31 July, 2009

2 comments 7/31/2009 09:54:00 AM

Tak Ada Mubazir dalam Perhatian dan Cinta

Posted by isma - Filed under
Waktu itu Jogja sedang musim hujan. Kami juga belum punya mesin cuci. Jadi praktis kami membutuhkan waktu berhari-hari untuk mendapatkan pakaian kering. Shinfa yang waktu itu masih berusia 2 bulan tentu tak bisa diajak kompromi untuk tidak ngompol. Membasahi baju gurita, celana popoknya, juga alas kain tempat tidurnya. Bisa sih memakai diapers, tapi aku memang sengaja tidak membiasakan itu pada Shinfa. Selagi memang tidak kepepet, alias popok Shinfa sedang basah semua.

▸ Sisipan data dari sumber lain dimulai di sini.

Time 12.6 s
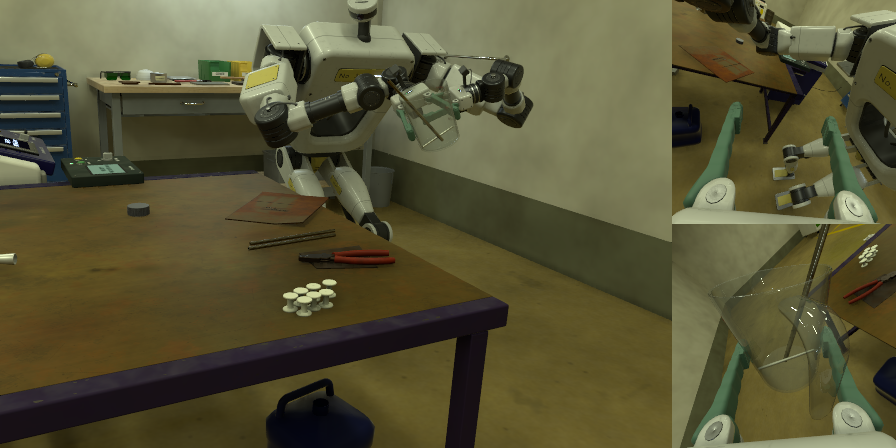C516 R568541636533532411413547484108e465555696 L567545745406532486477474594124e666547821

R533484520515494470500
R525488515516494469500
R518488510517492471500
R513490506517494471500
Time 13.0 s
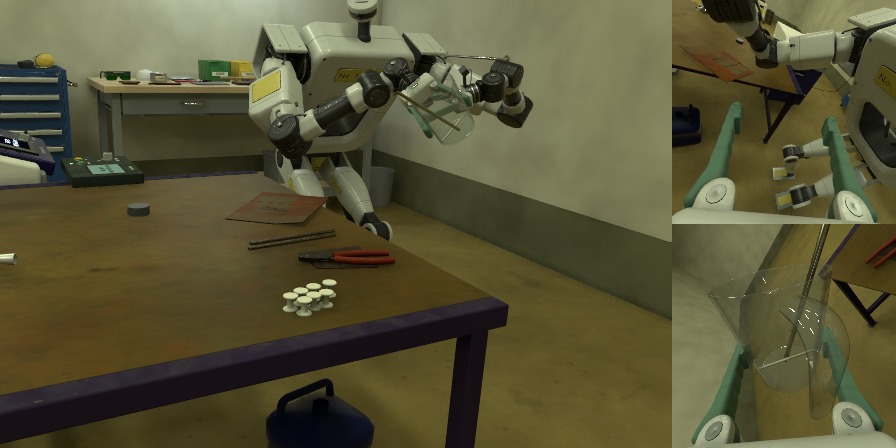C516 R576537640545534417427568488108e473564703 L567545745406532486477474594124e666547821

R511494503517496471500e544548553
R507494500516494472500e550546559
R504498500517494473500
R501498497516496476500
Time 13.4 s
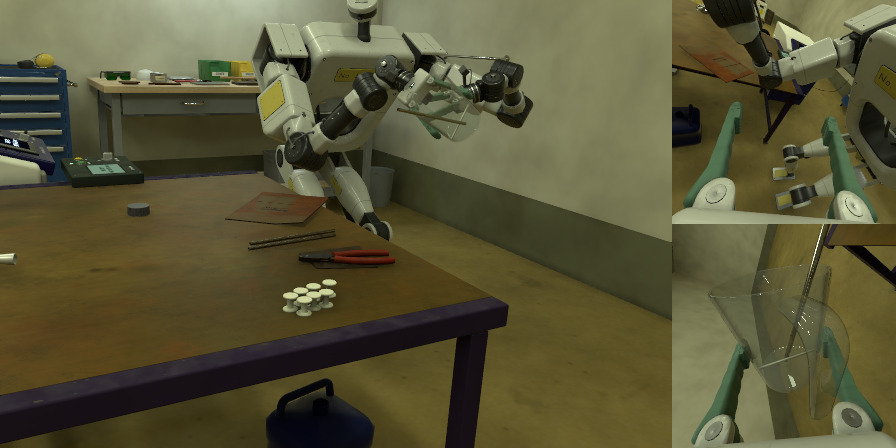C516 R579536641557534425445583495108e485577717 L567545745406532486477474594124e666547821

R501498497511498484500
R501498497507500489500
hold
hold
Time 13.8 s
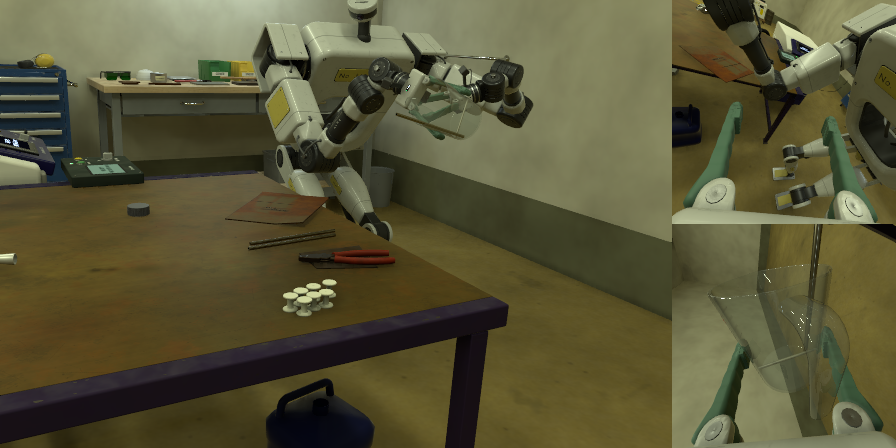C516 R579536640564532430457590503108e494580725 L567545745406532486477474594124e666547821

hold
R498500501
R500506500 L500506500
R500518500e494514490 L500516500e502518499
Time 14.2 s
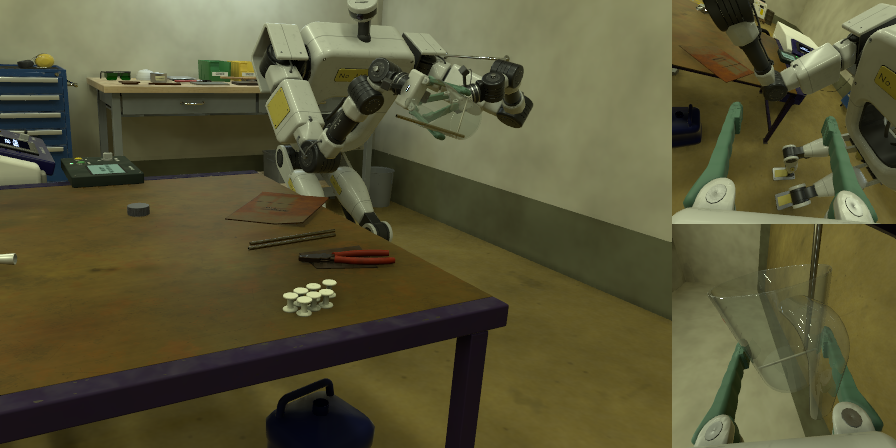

Kondisi inilah yang kemudian, mungkin, membuat tetangga Shinfa ingin berbaik hati. Menambah stok baju gurita dan celana popok Shinfa. Ketika sore itu ibu dan adik iparku, juga ponakan-ponakan sedang bercengkerama di depan rumah, tentu saja bersama dengan tetangga Shinfa itu. Obrolan pun sampai pada soal baju-baju yang susah kering karena hujan. Si tetangga itu lalu menawarkan setumpuk baju gurita dan celana popok habis pakai anaknya yang sudah duduk di bangku kelas IV SD, tentu saja buat bayi Shinfa. Aku tidak tahu pasti siapa yang menerima dan bagaimana persis kejadiannya. Yang jelas, sewaktu aku pulang dari nguli, aku mendapatkan laporan tentang baju gurita itu.

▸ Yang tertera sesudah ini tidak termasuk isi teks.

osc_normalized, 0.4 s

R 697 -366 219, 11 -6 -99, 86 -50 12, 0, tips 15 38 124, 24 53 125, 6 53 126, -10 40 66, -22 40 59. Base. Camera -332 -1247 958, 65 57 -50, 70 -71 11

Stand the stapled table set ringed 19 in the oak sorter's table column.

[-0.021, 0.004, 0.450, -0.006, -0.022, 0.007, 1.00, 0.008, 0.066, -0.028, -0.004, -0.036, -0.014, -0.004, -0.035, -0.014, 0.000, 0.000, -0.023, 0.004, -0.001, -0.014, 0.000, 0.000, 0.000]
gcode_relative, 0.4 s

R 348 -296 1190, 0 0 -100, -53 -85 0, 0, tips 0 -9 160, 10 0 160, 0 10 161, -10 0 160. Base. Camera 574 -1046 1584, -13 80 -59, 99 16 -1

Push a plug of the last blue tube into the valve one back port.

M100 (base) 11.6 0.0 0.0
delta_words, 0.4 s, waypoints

Respon pertama dari Teti, “Masak udah kayak gini kok dike’ke uwong. Ora usah dienggo, Mbak,” begitu komentarnya. Sambil menunjukkan setumpuk baju gurita yang memang sudah kusam warnanya, tidak menarik lagi. Aku cuma tersenyum. Meskipun dalam hati juga mengakui dan mengamini komentar adik iparku itu. Ibu juga mengatakan hal yang sama, kurang lebih agak tidak berkenan dengan pemberian itu. Demikian juga dengan keponakan-keponakanku. “Tuku dewe yo iso,” tambah Teti.

Tapi, yang membuatku senang, mereka tidak kemudian menolak pemberian itu. Atau bahkan, berniat mengembalikan biar tidak mubazir karena tidak akan terpakai. Baju gurita dan celana popok itu tetap diterima dengan baik, dan lalu disimpan di sebuah rak almari bersama baju-baju pantas pakai yang lain, sampai sekarang. Meskipun tidak untuk dipakai Shinfa, aku yakin baju gurita dan popok itu akan terpakai untuk yang lain.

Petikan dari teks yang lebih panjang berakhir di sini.